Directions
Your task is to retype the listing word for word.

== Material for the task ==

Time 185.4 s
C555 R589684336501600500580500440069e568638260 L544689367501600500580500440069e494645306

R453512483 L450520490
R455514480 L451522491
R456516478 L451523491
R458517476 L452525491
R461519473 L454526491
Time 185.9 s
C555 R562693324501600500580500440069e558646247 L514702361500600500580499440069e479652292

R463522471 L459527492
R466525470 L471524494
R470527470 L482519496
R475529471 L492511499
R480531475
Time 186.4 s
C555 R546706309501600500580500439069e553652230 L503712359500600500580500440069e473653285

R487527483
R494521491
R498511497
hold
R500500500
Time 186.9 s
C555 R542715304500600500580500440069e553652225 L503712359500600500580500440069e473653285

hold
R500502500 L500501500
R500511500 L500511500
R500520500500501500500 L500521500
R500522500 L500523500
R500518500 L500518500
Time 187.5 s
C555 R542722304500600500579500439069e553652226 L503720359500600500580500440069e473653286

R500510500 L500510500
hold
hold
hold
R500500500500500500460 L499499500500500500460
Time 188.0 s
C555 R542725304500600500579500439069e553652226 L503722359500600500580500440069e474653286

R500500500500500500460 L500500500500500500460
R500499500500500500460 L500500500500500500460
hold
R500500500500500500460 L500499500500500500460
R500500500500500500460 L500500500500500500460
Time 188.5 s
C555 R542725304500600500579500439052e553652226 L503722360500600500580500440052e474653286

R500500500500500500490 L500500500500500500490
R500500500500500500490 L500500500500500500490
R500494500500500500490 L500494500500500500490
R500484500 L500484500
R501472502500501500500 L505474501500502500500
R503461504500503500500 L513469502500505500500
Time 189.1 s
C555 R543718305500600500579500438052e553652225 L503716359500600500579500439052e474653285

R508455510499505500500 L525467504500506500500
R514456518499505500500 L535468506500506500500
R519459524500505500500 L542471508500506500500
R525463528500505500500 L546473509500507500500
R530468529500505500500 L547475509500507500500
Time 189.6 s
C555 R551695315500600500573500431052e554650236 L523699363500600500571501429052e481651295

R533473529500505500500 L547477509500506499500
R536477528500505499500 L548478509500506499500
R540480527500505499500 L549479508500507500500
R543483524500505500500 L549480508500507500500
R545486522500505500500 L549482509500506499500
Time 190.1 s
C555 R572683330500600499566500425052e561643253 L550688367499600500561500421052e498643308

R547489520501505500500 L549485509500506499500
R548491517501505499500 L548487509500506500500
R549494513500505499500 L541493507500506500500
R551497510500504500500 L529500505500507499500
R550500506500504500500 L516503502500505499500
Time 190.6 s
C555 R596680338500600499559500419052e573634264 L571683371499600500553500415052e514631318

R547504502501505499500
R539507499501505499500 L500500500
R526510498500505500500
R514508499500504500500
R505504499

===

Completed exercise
Time 185.4 s
C555 R589684336501600500580500440069e568638260 L544689367501600500580500440069e494645306

R453512483 L450520490
R455514480 L451522491
R456516478 L451523491
R458517476 L452525491
R461519473 L454526491
Time 185.9 s
C555 R562693324501600500580500440069e558646247 L514702361500600500580499440069e479652292

R463522471 L459527492
R466525470 L471524494
R470527470 L482519496
R475529471 L492511499
R480531475
Time 186.4 s
C555 R546706309501600500580500439069e553652230 L503712359500600500580500440069e473653285

R487527483
R494521491
R498511497
hold
R500500500
Time 186.9 s
C555 R542715304500600500580500440069e553652225 L503712359500600500580500440069e473653285

hold
R500502500 L500501500
R500511500 L500511500
R500520500500501500500 L500521500
R500522500 L500523500
R500518500 L500518500
Time 187.5 s
C555 R542722304500600500579500439069e553652226 L503720359500600500580500440069e473653286

R500510500 L500510500
hold
hold
hold
R500500500500500500460 L499499500500500500460
Time 188.0 s
C555 R542725304500600500579500439069e553652226 L503722359500600500580500440069e474653286

R500500500500500500460 L500500500500500500460
R500499500500500500460 L500500500500500500460
hold
R500500500500500500460 L500499500500500500460
R500500500500500500460 L500500500500500500460
Time 188.5 s
C555 R542725304500600500579500439052e553652226 L503722360500600500580500440052e474653286

R500500500500500500490 L500500500500500500490
R500500500500500500490 L500500500500500500490
R500494500500500500490 L500494500500500500490
R500484500 L500484500
R501472502500501500500 L505474501500502500500
R503461504500503500500 L513469502500505500500
Time 189.1 s
C555 R543718305500600500579500438052e553652225 L503716359500600500579500439052e474653285

R508455510499505500500 L525467504500506500500
R514456518499505500500 L535468506500506500500
R519459524500505500500 L542471508500506500500
R525463528500505500500 L546473509500507500500
R530468529500505500500 L547475509500507500500
Time 189.6 s
C555 R551695315500600500573500431052e554650236 L523699363500600500571501429052e481651295

R533473529500505500500 L547477509500506499500
R536477528500505499500 L548478509500506499500
R540480527500505499500 L549479508500507500500
R543483524500505500500 L549480508500507500500
R545486522500505500500 L549482509500506499500
Time 190.1 s
C555 R572683330500600499566500425052e561643253 L550688367499600500561500421052e498643308

R547489520501505500500 L549485509500506499500
R548491517501505499500 L548487509500506500500
R549494513500505499500 L541493507500506500500
R551497510500504500500 L529500505500507499500
R550500506500504500500 L516503502500505499500
Time 190.6 s
C555 R596680338500600499559500419052e573634264 L571683371499600500553500415052e514631318

R547504502501505499500
R539507499501505499500 L500500500
R526510498500505500500
R514508499500504500500
R505504499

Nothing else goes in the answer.